The prediction phase is where the work happens. We perform a series of broadcast operations: first we make the stored training data and the new data to be predicted into three dimensional cubes. But we perform this in a careful way so that when they broadcast over their difference each point of the training data has its difference taken against every point in the new provided data. This difference happens according to each coordinate of all points, and the end result is a cube with the difference between each coordinate as a full matrix of points. We then square the differences and sum across the coordinates to achieve the euclidean distance between all points. Note that we use only two dimensions in our implementation, we could use more dimensions but would require some more complex code to control the projections.

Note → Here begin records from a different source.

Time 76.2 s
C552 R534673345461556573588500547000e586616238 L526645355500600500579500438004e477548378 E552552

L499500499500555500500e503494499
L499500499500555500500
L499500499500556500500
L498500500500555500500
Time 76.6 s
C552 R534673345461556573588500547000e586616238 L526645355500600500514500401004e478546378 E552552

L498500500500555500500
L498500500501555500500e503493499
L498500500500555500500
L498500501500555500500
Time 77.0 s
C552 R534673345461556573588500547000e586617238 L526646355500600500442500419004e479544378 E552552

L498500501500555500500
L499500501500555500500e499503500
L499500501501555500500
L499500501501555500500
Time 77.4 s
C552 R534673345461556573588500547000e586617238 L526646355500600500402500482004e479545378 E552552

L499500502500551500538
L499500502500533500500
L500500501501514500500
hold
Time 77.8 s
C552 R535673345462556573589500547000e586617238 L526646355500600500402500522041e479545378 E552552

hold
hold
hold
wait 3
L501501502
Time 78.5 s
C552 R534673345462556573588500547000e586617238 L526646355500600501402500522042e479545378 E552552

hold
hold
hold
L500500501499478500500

The heavy lifting in our model happen during `argpartition`

,
which sorts the points according to their distances from each point stored in the class.
Here we finally need the value of $k$.
Sorting is an expensive operation,
if one can sort less values the code performs faster.
If you remember that is what the `partition`

procedure does,
it sorts up to a number of elements
(e.g. sorts the smaller first $3$ elements in a list,
once we have the $3$ smallest values in the list and
these are in the correct positions at the front
the sorting algorithm ceases and the rest of the list is not sorted).
Here we use `partition`

to find the $k$ closest points in the
training data from each point in the new data.
Moreover, we use `argpartition`

to get the index of these
points instead of the points themselves.

With the index of the closest $k$ points we index
the solutions - classes, labels - of the training data.
Then we just bundle together the classes of all close points with `bincount`

.
The `mincount=2`

in `bincount`

build an array of $2$ classes:
class $0$ and class $1$, sand sums the occurrence of each
in the class values of the $k$ neighbors.
Finally, since the number of neighbors of class $0$ is at index $0$
and the number of neighbors of class $1$ is at index $1$,
`argmax`

returns us the most common class among the neighbors of the point.

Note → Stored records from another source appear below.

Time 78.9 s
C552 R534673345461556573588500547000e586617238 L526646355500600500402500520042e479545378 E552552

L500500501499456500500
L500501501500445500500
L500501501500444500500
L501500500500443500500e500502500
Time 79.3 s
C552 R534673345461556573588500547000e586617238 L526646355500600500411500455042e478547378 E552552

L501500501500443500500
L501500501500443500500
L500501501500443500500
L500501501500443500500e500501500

Our implementation is imperfect, in case of a tie the algorithm prefers the class with the lowest index - class $0$. This is irrelevant if we use our algorithm as a binary classifier and with an odd $k$. But there are more complications: we can only deal with points in $2$ dimensions and can only classify $2$ classes. A full implementation will need to deal with the ties. It is an interesting challenge to improve our $k$ nearest neighbors implementation to deal with at least these limitations.